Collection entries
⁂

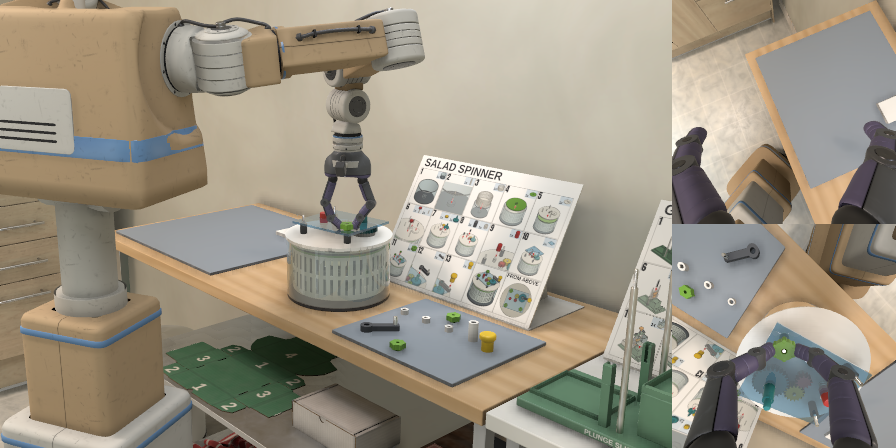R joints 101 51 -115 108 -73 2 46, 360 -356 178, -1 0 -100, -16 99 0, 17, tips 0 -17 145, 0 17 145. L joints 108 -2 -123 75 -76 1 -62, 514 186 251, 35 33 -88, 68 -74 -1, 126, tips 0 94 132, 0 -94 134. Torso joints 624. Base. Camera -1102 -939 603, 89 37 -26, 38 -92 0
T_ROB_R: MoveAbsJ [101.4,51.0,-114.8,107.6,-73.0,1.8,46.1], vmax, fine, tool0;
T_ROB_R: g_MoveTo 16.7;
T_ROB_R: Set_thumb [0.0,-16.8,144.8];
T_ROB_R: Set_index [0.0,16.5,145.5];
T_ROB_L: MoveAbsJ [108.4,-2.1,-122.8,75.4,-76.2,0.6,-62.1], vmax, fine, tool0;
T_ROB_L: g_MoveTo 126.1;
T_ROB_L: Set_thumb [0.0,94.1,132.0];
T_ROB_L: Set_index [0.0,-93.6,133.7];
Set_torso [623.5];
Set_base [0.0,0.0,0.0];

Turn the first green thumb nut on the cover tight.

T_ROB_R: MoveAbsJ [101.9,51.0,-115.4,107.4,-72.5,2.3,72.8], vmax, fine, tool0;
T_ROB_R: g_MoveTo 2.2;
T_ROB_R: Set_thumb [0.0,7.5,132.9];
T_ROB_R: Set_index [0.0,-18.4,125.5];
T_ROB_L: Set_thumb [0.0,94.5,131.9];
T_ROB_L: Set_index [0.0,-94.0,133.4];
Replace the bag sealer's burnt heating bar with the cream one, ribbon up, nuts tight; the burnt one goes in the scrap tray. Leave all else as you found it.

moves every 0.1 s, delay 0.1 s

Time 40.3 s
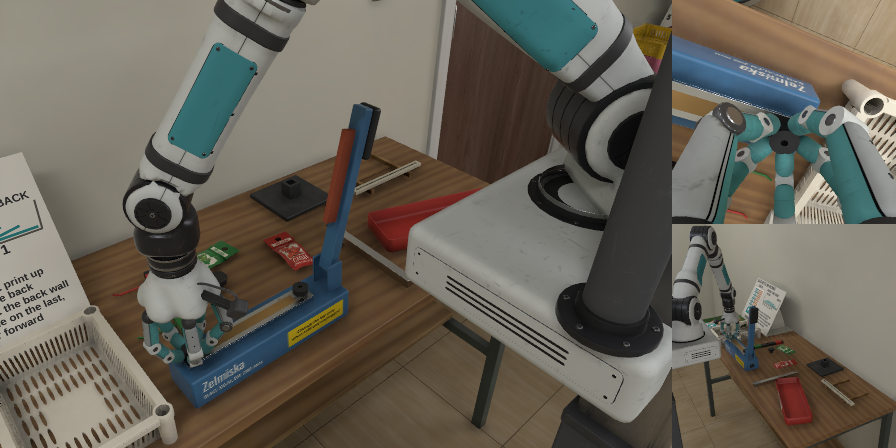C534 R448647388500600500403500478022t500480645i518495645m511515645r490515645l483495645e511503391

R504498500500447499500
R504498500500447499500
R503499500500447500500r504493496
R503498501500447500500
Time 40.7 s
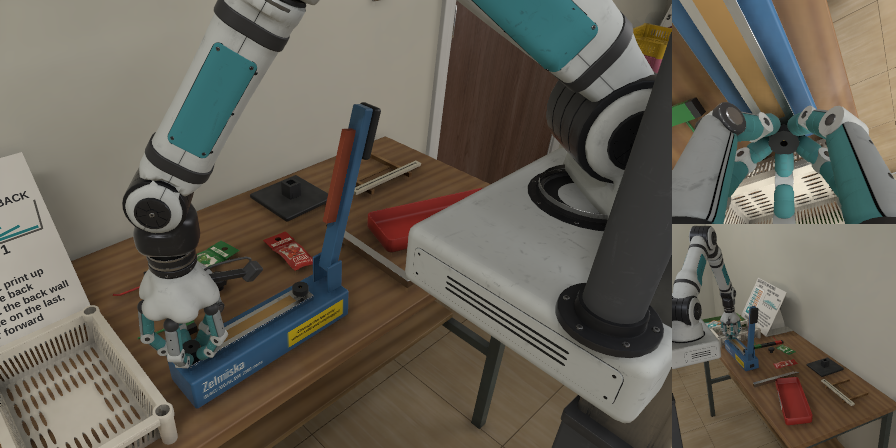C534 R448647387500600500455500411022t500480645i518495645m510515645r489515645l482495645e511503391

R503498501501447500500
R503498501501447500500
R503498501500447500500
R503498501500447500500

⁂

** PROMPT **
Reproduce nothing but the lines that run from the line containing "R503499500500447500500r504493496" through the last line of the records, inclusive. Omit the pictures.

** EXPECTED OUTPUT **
R503499500500447500500r504493496
R503498501500447500500
Time 40.7 s
C534 R448647387500600500455500411022t500480645i518495645m510515645r489515645l482495645e511503391

R503498501501447500500
R503498501501447500500
R503498501500447500500
R503498501500447500500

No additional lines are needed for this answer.